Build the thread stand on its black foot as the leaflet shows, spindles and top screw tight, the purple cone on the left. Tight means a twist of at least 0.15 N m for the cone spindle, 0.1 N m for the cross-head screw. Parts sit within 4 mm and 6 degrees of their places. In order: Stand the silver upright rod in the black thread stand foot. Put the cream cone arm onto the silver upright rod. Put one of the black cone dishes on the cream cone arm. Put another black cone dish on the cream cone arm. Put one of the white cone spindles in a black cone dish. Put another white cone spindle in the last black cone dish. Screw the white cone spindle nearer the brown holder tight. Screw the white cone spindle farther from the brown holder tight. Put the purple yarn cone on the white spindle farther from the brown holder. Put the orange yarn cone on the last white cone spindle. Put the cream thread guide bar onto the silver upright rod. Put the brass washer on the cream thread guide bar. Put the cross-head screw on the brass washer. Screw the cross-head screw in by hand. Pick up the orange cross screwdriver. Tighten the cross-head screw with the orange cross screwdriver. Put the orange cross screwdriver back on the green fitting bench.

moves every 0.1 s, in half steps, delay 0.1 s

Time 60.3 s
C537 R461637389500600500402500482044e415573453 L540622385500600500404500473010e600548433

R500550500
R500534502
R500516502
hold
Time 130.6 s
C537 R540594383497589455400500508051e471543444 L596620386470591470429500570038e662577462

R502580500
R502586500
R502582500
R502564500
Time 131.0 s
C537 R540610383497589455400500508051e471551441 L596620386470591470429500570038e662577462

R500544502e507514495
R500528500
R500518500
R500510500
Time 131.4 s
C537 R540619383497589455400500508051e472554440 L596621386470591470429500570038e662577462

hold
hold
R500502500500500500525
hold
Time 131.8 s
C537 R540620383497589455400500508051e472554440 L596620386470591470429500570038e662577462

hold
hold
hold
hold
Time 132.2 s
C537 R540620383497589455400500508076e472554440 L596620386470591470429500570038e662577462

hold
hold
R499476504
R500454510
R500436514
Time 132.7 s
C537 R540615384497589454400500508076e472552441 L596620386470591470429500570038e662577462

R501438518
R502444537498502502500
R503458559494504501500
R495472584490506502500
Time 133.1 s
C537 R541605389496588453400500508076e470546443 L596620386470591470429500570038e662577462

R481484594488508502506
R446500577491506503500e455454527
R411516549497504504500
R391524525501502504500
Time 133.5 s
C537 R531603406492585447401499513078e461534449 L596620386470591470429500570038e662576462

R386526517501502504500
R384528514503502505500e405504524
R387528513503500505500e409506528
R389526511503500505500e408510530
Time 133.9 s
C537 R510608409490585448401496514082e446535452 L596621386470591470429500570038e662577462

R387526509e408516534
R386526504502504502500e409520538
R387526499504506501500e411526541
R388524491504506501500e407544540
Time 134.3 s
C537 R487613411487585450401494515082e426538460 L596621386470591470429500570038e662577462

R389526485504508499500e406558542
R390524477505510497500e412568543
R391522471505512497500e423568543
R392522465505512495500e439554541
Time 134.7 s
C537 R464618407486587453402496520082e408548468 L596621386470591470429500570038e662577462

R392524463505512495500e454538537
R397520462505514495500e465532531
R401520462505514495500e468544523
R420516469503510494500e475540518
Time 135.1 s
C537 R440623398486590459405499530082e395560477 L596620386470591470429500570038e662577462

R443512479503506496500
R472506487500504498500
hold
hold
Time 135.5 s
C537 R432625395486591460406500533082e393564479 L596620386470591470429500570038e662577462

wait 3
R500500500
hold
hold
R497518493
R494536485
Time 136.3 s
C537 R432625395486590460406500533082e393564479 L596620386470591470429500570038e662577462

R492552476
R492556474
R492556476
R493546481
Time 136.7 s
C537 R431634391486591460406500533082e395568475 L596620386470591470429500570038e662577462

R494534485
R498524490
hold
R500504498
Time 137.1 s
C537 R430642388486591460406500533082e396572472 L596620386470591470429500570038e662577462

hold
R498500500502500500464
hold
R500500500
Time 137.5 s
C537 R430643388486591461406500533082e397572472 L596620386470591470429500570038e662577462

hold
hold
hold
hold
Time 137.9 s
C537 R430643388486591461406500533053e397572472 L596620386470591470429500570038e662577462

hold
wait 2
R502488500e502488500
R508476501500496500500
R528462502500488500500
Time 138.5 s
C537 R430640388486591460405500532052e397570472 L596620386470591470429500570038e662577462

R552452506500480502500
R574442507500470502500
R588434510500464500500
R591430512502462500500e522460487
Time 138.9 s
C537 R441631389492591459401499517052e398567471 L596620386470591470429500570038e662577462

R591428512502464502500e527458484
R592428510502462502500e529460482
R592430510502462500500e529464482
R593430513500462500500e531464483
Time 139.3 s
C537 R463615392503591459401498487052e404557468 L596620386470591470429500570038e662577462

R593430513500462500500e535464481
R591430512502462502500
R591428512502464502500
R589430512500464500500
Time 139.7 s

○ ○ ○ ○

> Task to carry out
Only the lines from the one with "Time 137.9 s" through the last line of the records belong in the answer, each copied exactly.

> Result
Time 137.9 s
C537 R430643388486591461406500533053e397572472 L596620386470591470429500570038e662577462

hold
wait 2
R502488500e502488500
R508476501500496500500
R528462502500488500500
Time 138.5 s
C537 R430640388486591460405500532052e397570472 L596620386470591470429500570038e662577462

R552452506500480502500
R574442507500470502500
R588434510500464500500
R591430512502462500500e522460487
Time 138.9 s
C537 R441631389492591459401499517052e398567471 L596620386470591470429500570038e662577462

R591428512502464502500e527458484
R592428510502462502500e529460482
R592430510502462500500e529464482
R593430513500462500500e531464483
Time 139.3 s
C537 R463615392503591459401498487052e404557468 L596620386470591470429500570038e662577462

R593430513500462500500e535464481
R591430512502462502500
R591428512502464502500
R589430512500464500500
Time 139.7 s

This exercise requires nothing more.